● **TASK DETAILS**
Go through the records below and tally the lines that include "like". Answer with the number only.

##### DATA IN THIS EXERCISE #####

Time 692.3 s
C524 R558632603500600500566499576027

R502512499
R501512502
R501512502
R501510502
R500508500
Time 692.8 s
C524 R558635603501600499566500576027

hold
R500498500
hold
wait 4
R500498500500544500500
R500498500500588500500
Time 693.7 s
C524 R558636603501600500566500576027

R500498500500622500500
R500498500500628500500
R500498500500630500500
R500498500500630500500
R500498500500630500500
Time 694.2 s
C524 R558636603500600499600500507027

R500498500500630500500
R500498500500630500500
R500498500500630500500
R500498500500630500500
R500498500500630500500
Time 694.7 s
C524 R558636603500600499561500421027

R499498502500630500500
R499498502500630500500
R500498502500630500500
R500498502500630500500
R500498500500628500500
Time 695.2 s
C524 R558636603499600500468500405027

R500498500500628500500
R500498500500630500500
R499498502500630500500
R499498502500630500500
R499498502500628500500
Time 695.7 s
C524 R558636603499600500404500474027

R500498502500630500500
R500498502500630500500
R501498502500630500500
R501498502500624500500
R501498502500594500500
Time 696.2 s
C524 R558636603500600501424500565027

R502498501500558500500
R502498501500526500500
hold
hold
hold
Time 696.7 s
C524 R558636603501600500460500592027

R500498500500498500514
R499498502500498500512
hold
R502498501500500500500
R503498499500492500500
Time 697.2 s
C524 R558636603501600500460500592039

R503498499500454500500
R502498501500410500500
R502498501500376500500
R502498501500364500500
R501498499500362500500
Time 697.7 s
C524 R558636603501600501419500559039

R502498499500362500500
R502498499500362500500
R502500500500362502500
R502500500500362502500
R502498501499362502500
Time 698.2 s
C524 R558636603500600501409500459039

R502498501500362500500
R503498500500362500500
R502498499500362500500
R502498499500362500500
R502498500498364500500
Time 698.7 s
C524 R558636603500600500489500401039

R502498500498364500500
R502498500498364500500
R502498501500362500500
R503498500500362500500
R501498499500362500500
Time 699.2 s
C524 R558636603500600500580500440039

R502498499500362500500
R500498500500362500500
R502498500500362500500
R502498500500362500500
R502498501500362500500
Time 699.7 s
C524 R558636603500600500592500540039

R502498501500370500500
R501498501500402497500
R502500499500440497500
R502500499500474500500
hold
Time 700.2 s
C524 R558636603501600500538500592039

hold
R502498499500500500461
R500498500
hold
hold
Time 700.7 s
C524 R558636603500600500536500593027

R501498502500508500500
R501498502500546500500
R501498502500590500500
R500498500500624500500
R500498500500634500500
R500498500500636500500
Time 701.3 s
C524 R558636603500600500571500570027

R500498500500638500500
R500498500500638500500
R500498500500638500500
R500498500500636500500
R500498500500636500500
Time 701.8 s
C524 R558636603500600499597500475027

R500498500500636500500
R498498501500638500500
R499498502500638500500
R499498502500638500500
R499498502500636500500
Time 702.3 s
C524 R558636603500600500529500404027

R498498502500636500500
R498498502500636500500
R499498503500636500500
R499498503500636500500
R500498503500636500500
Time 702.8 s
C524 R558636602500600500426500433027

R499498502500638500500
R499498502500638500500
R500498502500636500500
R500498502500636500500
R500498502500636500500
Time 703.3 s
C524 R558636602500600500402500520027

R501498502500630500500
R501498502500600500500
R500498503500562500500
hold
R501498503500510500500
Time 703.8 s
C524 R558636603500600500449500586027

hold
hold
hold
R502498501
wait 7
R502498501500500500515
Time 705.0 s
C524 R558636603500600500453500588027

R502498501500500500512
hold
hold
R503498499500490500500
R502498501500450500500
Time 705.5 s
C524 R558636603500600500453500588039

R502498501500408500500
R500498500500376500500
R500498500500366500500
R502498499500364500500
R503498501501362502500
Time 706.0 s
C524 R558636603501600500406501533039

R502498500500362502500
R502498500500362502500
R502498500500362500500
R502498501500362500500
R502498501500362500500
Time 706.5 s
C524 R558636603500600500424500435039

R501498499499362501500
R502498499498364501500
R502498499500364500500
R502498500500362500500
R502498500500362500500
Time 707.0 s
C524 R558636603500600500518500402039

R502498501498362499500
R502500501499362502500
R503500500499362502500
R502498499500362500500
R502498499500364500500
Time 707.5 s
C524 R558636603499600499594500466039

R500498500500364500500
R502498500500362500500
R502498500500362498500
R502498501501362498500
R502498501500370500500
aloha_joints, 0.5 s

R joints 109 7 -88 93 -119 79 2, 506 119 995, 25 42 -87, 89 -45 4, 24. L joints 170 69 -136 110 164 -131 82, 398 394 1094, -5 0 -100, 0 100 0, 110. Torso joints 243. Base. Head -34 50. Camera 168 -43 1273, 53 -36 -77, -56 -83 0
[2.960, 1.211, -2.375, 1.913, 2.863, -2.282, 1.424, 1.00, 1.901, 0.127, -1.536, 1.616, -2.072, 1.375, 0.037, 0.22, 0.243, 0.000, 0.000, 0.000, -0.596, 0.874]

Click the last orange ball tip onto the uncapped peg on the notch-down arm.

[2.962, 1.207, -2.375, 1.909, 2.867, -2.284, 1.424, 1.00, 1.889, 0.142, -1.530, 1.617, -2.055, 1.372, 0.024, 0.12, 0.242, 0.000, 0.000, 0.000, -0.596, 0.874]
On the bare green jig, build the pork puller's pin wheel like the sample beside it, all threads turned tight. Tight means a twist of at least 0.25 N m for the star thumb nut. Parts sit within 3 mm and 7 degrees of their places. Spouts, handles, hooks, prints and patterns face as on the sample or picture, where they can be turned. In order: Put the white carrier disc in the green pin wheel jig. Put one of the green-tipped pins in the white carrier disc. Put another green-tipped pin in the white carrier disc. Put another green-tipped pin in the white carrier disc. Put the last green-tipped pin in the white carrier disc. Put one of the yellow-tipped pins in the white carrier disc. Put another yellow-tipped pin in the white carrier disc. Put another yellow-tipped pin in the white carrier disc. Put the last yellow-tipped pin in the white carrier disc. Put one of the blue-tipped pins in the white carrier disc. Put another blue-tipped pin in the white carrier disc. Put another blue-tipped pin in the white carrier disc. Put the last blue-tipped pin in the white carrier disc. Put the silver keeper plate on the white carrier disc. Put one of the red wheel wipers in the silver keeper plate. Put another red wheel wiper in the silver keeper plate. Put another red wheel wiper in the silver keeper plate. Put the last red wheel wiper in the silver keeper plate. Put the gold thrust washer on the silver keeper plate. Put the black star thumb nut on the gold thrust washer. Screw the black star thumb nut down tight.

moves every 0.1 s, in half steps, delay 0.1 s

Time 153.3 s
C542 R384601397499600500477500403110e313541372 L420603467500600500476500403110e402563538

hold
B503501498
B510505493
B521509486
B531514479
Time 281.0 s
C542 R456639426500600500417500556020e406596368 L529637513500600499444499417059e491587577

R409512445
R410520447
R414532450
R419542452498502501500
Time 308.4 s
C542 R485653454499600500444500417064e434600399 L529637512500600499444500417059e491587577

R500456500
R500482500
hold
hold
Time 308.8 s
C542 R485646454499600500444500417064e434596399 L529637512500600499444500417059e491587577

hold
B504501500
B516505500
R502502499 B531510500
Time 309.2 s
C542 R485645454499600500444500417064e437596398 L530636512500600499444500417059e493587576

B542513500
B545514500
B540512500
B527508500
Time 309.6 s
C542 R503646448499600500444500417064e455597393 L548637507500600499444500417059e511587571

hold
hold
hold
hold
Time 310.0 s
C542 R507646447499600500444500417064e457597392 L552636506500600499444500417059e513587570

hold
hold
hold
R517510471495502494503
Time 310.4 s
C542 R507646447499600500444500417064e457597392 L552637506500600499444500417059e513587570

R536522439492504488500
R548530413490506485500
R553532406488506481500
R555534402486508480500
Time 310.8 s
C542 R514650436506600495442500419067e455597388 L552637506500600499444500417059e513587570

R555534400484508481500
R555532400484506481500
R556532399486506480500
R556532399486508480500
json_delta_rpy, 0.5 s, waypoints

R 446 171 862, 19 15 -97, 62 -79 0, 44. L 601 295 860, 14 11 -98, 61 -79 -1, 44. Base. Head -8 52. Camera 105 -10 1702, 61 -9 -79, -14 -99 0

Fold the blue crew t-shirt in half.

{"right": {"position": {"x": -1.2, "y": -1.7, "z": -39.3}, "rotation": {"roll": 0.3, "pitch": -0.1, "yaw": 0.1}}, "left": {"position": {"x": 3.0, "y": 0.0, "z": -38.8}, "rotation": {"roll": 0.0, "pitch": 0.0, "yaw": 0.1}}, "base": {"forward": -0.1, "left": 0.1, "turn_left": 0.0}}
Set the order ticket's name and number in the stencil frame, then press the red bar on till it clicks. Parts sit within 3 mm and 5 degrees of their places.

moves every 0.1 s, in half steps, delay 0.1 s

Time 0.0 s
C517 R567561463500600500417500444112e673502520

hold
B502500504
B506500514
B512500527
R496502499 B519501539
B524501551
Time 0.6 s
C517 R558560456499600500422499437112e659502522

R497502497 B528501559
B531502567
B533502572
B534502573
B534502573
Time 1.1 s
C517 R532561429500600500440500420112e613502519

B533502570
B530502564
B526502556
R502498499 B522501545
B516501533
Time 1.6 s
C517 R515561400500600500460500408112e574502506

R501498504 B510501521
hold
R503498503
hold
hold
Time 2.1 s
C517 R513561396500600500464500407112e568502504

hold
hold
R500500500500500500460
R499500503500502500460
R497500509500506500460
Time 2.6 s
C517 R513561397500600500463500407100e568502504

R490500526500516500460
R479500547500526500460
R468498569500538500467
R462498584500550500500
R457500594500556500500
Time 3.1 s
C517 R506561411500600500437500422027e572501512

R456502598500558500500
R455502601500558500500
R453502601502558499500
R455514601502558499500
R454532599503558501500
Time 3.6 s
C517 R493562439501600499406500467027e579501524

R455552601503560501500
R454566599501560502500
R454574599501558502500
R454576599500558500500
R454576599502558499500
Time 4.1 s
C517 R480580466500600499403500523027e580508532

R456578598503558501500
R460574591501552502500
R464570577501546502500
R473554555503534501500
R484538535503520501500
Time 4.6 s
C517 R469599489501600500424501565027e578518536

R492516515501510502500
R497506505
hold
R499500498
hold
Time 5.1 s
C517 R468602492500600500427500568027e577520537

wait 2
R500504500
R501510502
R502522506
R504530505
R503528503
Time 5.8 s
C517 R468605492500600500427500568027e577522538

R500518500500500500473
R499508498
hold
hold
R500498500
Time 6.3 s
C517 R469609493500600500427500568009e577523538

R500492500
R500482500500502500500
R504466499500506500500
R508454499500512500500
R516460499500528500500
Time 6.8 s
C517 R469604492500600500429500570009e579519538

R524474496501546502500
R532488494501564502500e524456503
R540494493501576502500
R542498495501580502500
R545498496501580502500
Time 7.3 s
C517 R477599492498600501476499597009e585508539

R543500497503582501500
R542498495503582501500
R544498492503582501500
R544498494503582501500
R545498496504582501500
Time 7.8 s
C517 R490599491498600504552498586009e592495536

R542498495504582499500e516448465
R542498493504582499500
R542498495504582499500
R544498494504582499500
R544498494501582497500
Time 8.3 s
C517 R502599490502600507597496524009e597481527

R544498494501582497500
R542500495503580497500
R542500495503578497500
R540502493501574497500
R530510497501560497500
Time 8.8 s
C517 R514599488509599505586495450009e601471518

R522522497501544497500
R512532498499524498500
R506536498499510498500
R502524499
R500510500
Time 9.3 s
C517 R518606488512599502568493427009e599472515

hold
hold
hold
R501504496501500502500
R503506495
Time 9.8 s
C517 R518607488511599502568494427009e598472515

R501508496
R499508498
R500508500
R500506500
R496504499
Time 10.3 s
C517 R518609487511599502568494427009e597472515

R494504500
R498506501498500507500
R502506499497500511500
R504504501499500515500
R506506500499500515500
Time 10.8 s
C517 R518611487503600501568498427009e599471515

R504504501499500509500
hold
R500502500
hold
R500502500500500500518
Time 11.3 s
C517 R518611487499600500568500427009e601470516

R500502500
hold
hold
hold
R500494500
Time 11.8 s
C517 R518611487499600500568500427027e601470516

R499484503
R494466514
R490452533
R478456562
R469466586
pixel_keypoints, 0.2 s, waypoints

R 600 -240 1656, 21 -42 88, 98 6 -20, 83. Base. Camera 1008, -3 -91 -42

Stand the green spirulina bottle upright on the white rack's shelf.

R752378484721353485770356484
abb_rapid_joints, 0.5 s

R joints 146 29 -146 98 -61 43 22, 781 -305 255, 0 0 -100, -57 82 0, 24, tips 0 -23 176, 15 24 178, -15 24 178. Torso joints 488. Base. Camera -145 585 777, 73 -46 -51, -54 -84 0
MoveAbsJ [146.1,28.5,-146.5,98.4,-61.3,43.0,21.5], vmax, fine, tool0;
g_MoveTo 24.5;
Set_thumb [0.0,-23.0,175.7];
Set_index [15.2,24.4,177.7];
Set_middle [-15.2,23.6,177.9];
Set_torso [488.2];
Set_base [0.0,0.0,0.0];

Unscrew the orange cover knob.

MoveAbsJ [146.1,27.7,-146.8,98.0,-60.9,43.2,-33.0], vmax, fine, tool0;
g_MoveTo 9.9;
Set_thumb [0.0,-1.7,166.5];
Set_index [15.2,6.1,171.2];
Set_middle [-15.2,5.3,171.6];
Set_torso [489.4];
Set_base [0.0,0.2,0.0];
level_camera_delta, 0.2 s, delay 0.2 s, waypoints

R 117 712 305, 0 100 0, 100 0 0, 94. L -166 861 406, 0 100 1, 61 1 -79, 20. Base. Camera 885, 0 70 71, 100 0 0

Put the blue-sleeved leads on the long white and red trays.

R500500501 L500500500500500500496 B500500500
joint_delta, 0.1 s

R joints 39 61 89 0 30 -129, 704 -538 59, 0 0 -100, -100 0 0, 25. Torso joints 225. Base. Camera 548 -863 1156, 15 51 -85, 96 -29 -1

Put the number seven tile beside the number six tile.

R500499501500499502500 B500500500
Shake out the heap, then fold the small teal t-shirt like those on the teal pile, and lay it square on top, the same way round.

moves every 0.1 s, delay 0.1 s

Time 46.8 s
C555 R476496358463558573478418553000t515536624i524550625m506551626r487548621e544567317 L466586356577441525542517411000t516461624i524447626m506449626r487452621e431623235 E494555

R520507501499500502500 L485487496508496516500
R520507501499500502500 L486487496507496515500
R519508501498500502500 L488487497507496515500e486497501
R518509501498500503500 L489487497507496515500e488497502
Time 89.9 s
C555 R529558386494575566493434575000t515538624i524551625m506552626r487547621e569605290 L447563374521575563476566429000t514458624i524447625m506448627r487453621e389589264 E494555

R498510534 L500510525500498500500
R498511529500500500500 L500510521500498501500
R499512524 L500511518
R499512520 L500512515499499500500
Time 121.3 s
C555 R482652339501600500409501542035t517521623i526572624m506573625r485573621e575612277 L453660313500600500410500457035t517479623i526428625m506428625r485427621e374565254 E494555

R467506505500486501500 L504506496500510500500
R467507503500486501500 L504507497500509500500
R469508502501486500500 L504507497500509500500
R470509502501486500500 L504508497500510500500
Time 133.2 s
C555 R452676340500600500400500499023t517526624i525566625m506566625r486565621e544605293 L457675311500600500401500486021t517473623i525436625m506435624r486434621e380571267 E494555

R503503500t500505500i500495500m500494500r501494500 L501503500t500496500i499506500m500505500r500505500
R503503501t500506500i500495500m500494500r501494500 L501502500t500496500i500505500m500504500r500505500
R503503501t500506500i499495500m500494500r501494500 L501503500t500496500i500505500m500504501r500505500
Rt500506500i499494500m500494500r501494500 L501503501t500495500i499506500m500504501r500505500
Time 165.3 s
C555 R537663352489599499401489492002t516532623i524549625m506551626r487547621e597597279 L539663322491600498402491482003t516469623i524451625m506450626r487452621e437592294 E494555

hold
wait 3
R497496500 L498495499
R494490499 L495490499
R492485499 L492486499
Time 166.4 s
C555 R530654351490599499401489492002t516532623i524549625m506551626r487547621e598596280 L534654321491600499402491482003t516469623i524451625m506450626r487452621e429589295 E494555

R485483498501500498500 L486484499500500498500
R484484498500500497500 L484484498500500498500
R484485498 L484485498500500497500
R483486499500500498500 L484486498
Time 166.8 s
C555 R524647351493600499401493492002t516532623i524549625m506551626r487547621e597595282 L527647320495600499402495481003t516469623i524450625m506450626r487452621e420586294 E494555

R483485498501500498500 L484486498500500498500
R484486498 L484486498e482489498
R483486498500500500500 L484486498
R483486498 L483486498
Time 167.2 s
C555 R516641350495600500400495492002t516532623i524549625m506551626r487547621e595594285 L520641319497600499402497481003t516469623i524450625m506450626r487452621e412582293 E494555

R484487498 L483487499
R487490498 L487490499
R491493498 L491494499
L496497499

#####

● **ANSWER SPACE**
2